Desde Contra la interpretación (1966) pasando por La enfermedad y sus metáforas y El sida y sus metáforas hasta sus memorables análisis fotográficos incluidos en Sobre la fotografía (1977) y Ante el dolor..., sus textos revolucionaron la teoría por su no distancia con respecto al objeto: Sontag se inspiraba en el “aquí y ahora” de la experiencia, reflexionando sobre el karma del portador en plena devastación de la epidemia (antes de la aparición del cóctel de drogas), trasladada al in situ de los hechos como cuando fue enviada como periodista a la Guerra de Vietnam o cuando filmó a las tropas israelíes para un documental en Oriente Medio (en 1973). Su prosa tomaba fuerza cuando hibridaba la sólida formación filosófica (adquirida en universidades de California, Chicago y París) con el sino de su tiempo. Fue la intelectual en tránsito, de clara intención testimonial, aunque ella siempre fue más optimista con la novela que con el ensayo, en su posibilidad como generadora de cambios en sí misma y en la sociedad. “La novela es un vehículo ideal –escribió Sontag en Fotografías y fotografiar–. Nos enseña el tiempo. No es lineal pero sí secuencial; es creación, no solamente de una voz sino de un mundo; simulalas estructuras esenciales según las cuales nosotros caemos en la trampa lúdica de estar vivos.”

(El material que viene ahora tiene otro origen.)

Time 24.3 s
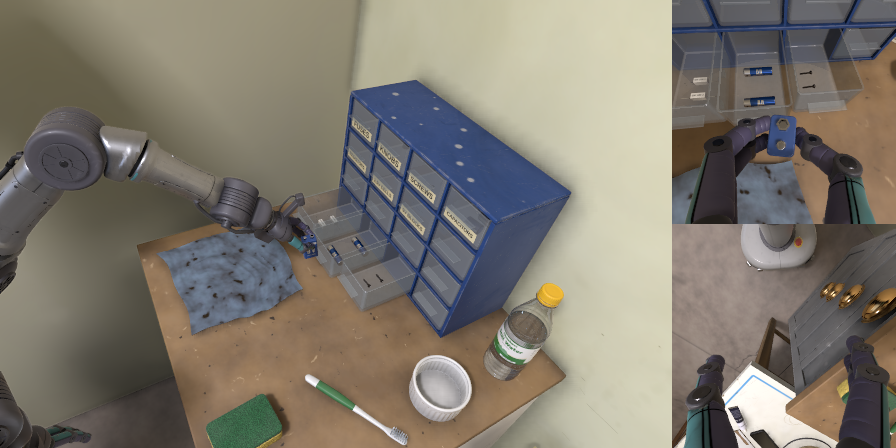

No hay lectura de sus textos que omita la denuncia. “¿Hay un antídoto a la perenne seducción de la guerra? –escribió–. Es más posible que esta pregunta se la formule una mujer que un hombre.” En cualquier caso, su literatura de protesta se centraba en desobjetivar para abrir nuevos sentidos a lo instituido. Lo justificaba en Sobre las imágenes: “Las cámaras definen la realidad de las dos maneras esenciales para el funcionamiento de una sociedad industrial avanzada: como espectáculo (para las masas) y como objeto de vigilancia (para los gobernantes)”. Cuando recibió el Premio Príncipe de Asturias, si-guió cultivando explícitamente una voz estridente, de propulsora de una literatura de intervención política. “Uno: desprecio los valores mercenarios. Dos: aversión a hacer uso principalmente instrumental de los escritores... Tres: cautela ante el filisteísmo cultural que se encubre con la aplicación de los valores democráticos en materia literaria. Desconfianza permanente de las afirmaciones nacionalistas y las lealtades tribales.” Y concluía: “Eterno antagonismo contra las fuerzas represivas y la censura”.